Two other studies examined the effects of activity manipulations in specific neural populations of the ventral striatum in the context of cocaine-related behaviors. In contrast to the robust conditioned place preference observed when DA neurons in the VTA are activated (Tsai et al., 2009), Lobo and colleagues found that selective activation of D1R or D2R MSNs in the NAc failed to support a place preference (Lobo et al., 2010). Similarly, Witten et al. observed that optogenetic inhibition of NAc cholinergic interneurons (which also express DA receptors and potently, though indirectly, inhibit MSNs) did not alter place preference (Witten et al., 2010). In both studies, the same manipulations were effective in shifting place preference in the presence of cocaine.

Working in vitro, two independent studies (Stuber et al., 2010; Tecuapetla et al., 2010) provided unequivocal evidence that DA neurons can co-release glutamate in the striatum and lead to postsynaptic EPSCs in MSNs, resolving a long-standing controversy. Interestingly, glutamatergic currents evoked by optical stimulation of DAergic terminals were more prominent in ventral striatum MSNs; the mean magnitude of these currents in dorsal striatum was 10-fold lower (Stuber et al., 2010). This suggests that DA neurons in some brain regions emit a short-timescale excitatory postsynaptic signal in parallel with slower neuromodulatory effects.

6.5. Applications to DA-related disease states

Many serious and pervasive diseases involve dysfunction of DAergic systems. These include addictions, Parkinson’s disease, schizophrenia, and perhaps depression and attention deficit hyperactivity disorder as well. Optogenetic tools are likely to help improve our understanding of the etiology and treatment of these diseases.

For example, Brown and colleagues found that optogenetic activation of DA neurons mimicked drug-induced AMPA receptor redistribution (Brown et al., 2010). Additionally, several studies have used optogenetics to examine cocaine-induced changes in the NAc (Lobo et al., 2010; Witten et al., 2010; Pascoli et al., 2011) and to elucidate the neural mechanisms that underlie the therapeutic efficacy of deep brain stimulation in models of Parkinson’s disease (Gradinaru et al., 2009) or that open new avenues for treatment of this debilitating condition (Kravitz et al., 2010). The application of optogenetics to selectively manipulate specific cell types and/or specific synaptic inputs has greatly enhanced the ability to draw causal conclusions about the contribution of DA and related circuitry in these preclinical disease models.

7. Summary and conclusions

DA neurons have received a great deal of experimental attention since they were first identified in the middle of the last century (Carlsson et al., 1962). They feature prominently in theories that describe how experimental animals (and presumably humans) move, eat, learn, remember, and experience natural and drug rewards. DA neurons have even been suggested to play a major role in the neural basis of consciousness (Palmiter, 2011). Despite a wealth of knowledge gained from thousands of DA studies that have been conducted to date, many significant questions remain. Many of these questions could be best answered by directly modifying the activity of DA neurons or other elements of the circuits in which they participate.
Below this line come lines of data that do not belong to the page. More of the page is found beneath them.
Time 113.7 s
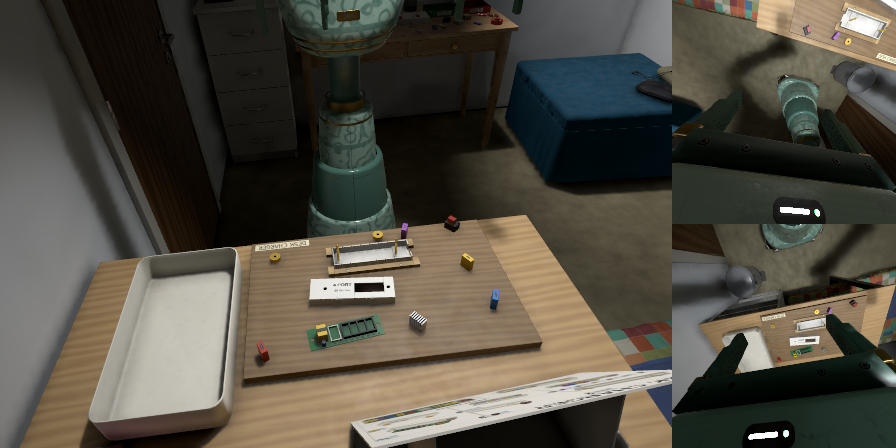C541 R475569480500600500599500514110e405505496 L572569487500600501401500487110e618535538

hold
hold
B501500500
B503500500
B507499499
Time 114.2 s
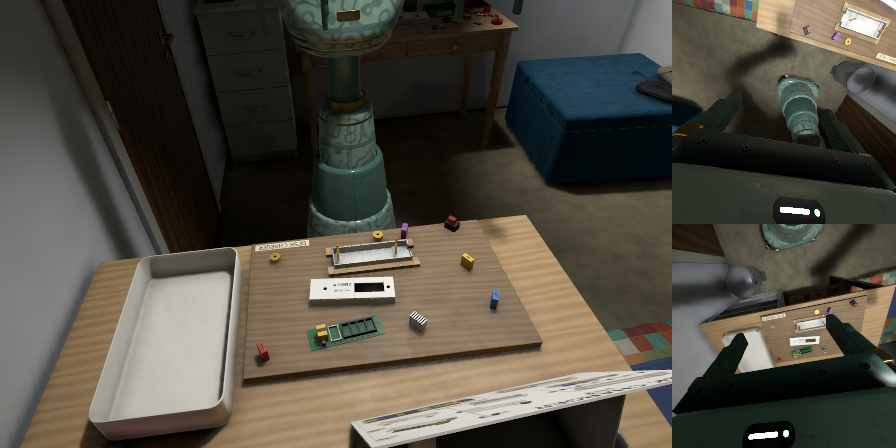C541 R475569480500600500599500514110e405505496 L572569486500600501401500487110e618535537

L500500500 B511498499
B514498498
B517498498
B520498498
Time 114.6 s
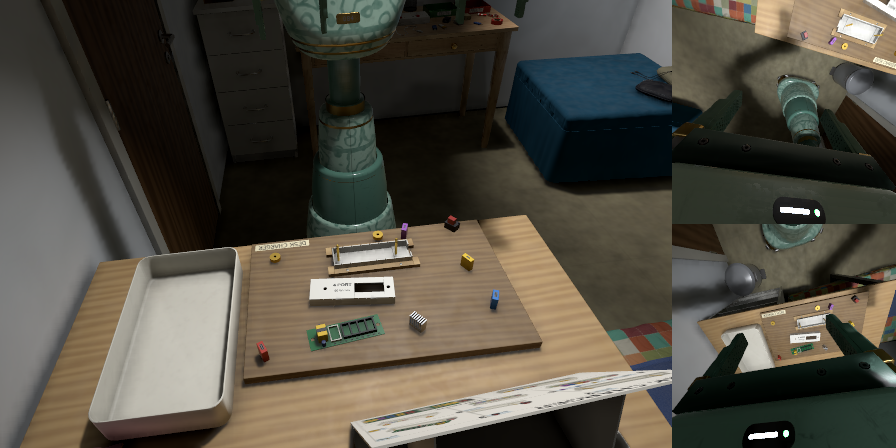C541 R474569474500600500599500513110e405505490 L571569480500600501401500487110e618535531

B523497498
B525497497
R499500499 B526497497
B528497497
Optogenetics is clearly suited to meet this need, and will be especially powerful when used in conjunction with existing behavioral, electrophysiological, pharmacological and anatomical techniques.
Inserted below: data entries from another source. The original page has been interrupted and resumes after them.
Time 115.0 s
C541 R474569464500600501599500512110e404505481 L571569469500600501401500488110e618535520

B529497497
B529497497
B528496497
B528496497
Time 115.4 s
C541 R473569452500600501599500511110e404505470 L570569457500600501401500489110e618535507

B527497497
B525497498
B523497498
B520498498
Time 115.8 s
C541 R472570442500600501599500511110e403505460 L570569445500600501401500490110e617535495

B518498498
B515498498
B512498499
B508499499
It is interesting to speculate that the relative homogeneity of DA neuronal population responses observed in vivo may facilitate attempts to mimic or delete their signals using optogenetic tools. For example, 75% of putative DA neurons are activated by unpredicted rewards; for comparison, only a small fraction of hippocampal pyramidal neurons are synchronously active during spatial exploration (Wilson and McNaughton, 1993; Hollerman and Schultz, 1998). Also, the comparatively slow timing of modulatory DA signals may provide more leeway when attempting to match exogenously-applied signals to endogenously-timed plasticity mechanisms which often have a narrow window of efficacy (Dan and Poo, 2004). Thus, the study of DA neurons may represent a case where the power of optogenetics can be put to particularly effective use.